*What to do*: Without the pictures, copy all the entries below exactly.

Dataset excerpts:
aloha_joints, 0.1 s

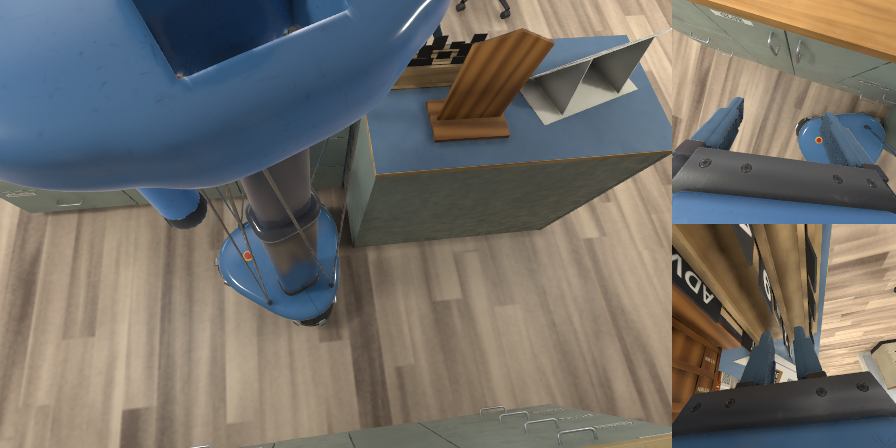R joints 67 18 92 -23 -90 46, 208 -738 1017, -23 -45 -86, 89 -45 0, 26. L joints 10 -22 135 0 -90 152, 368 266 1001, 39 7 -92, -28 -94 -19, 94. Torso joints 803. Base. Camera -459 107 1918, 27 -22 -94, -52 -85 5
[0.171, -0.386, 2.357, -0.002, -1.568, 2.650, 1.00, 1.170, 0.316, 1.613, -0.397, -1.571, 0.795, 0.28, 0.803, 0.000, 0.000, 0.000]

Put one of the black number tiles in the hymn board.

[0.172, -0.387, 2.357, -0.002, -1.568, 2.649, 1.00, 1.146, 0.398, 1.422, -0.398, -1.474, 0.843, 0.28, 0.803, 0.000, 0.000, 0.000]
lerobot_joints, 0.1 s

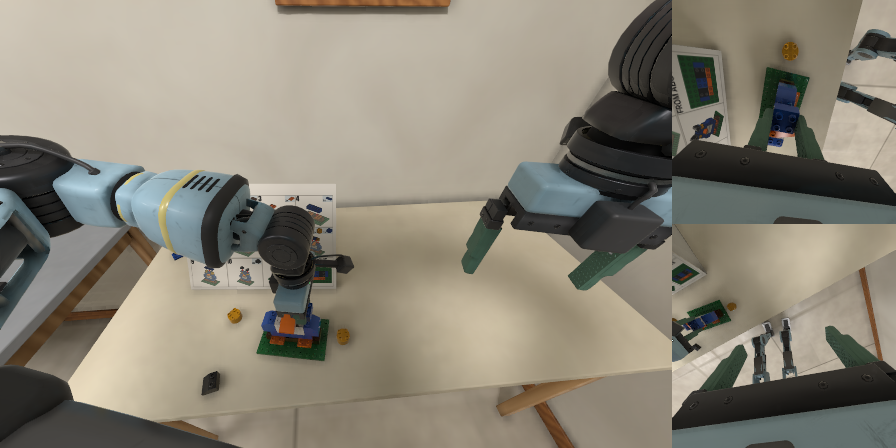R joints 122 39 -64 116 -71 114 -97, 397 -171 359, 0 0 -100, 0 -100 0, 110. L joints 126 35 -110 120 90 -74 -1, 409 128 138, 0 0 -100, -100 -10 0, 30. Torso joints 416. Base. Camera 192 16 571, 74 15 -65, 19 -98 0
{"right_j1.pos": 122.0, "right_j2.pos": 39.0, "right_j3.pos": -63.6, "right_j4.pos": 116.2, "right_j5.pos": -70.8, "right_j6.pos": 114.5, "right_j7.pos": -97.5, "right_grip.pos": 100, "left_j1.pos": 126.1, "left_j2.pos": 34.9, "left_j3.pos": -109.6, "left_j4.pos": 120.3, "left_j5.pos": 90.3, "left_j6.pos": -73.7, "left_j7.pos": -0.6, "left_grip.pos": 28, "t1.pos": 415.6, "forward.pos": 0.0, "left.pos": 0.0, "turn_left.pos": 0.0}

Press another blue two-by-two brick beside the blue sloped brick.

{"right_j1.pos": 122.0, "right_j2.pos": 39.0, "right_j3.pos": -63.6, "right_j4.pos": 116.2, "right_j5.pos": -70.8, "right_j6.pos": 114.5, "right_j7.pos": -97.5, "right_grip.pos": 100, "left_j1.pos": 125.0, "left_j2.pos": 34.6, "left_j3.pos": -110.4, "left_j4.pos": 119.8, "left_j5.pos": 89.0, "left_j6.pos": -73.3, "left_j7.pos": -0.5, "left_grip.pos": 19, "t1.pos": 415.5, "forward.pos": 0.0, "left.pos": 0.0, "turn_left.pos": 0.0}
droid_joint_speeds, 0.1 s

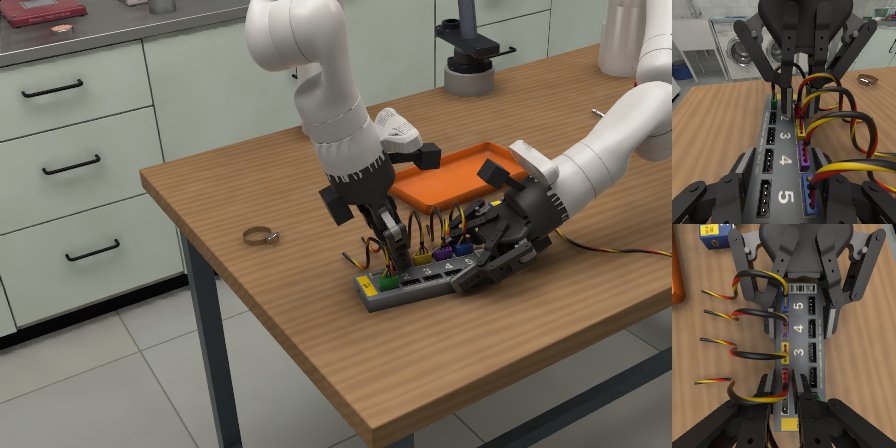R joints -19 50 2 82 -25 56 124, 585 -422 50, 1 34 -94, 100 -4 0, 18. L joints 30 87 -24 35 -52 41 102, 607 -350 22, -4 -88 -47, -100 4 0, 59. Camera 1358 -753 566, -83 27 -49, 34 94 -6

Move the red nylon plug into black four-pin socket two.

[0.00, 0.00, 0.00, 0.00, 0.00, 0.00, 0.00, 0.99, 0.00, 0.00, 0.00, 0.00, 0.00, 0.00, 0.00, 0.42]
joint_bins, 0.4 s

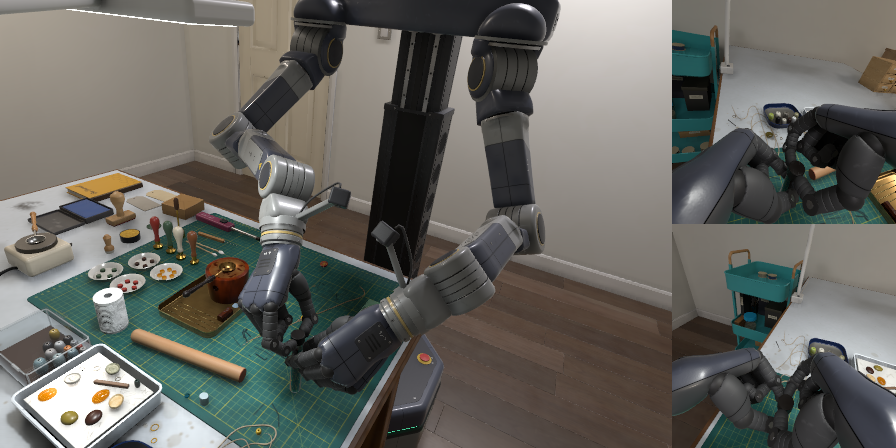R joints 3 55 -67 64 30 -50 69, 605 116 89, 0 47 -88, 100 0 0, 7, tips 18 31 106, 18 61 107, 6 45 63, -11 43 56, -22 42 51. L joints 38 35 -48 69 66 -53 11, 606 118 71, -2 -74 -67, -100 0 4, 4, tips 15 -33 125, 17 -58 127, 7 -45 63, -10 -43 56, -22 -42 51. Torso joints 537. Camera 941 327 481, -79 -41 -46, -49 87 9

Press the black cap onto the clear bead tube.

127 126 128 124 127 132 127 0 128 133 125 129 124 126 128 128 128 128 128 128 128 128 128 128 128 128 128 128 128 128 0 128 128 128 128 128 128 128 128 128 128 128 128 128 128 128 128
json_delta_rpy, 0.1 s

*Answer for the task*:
aloha_joints, 0.1 s

R joints 67 18 92 -23 -90 46, 208 -738 1017, -23 -45 -86, 89 -45 0, 26. L joints 10 -22 135 0 -90 152, 368 266 1001, 39 7 -92, -28 -94 -19, 94. Torso joints 803. Base. Camera -459 107 1918, 27 -22 -94, -52 -85 5
[0.171, -0.386, 2.357, -0.002, -1.568, 2.650, 1.00, 1.170, 0.316, 1.613, -0.397, -1.571, 0.795, 0.28, 0.803, 0.000, 0.000, 0.000]

Put one of the black number tiles in the hymn board.

[0.172, -0.387, 2.357, -0.002, -1.568, 2.649, 1.00, 1.146, 0.398, 1.422, -0.398, -1.474, 0.843, 0.28, 0.803, 0.000, 0.000, 0.000]
lerobot_joints, 0.1 s

R joints 122 39 -64 116 -71 114 -97, 397 -171 359, 0 0 -100, 0 -100 0, 110. L joints 126 35 -110 120 90 -74 -1, 409 128 138, 0 0 -100, -100 -10 0, 30. Torso joints 416. Base. Camera 192 16 571, 74 15 -65, 19 -98 0
{"right_j1.pos": 122.0, "right_j2.pos": 39.0, "right_j3.pos": -63.6, "right_j4.pos": 116.2, "right_j5.pos": -70.8, "right_j6.pos": 114.5, "right_j7.pos": -97.5, "right_grip.pos": 100, "left_j1.pos": 126.1, "left_j2.pos": 34.9, "left_j3.pos": -109.6, "left_j4.pos": 120.3, "left_j5.pos": 90.3, "left_j6.pos": -73.7, "left_j7.pos": -0.6, "left_grip.pos": 28, "t1.pos": 415.6, "forward.pos": 0.0, "left.pos": 0.0, "turn_left.pos": 0.0}

Press another blue two-by-two brick beside the blue sloped brick.

{"right_j1.pos": 122.0, "right_j2.pos": 39.0, "right_j3.pos": -63.6, "right_j4.pos": 116.2, "right_j5.pos": -70.8, "right_j6.pos": 114.5, "right_j7.pos": -97.5, "right_grip.pos": 100, "left_j1.pos": 125.0, "left_j2.pos": 34.6, "left_j3.pos": -110.4, "left_j4.pos": 119.8, "left_j5.pos": 89.0, "left_j6.pos": -73.3, "left_j7.pos": -0.5, "left_grip.pos": 19, "t1.pos": 415.5, "forward.pos": 0.0, "left.pos": 0.0, "turn_left.pos": 0.0}
droid_joint_speeds, 0.1 s

R joints -19 50 2 82 -25 56 124, 585 -422 50, 1 34 -94, 100 -4 0, 18. L joints 30 87 -24 35 -52 41 102, 607 -350 22, -4 -88 -47, -100 4 0, 59. Camera 1358 -753 566, -83 27 -49, 34 94 -6

Move the red nylon plug into black four-pin socket two.

[0.00, 0.00, 0.00, 0.00, 0.00, 0.00, 0.00, 0.99, 0.00, 0.00, 0.00, 0.00, 0.00, 0.00, 0.00, 0.42]
joint_bins, 0.4 s

R joints 3 55 -67 64 30 -50 69, 605 116 89, 0 47 -88, 100 0 0, 7, tips 18 31 106, 18 61 107, 6 45 63, -11 43 56, -22 42 51. L joints 38 35 -48 69 66 -53 11, 606 118 71, -2 -74 -67, -100 0 4, 4, tips 15 -33 125, 17 -58 127, 7 -45 63, -10 -43 56, -22 -42 51. Torso joints 537. Camera 941 327 481, -79 -41 -46, -49 87 9

Press the black cap onto the clear bead tube.

127 126 128 124 127 132 127 0 128 133 125 129 124 126 128 128 128 128 128 128 128 128 128 128 128 128 128 128 128 128 0 128 128 128 128 128 128 128 128 128 128 128 128 128 128 128 128
json_delta_rpy, 0.1 s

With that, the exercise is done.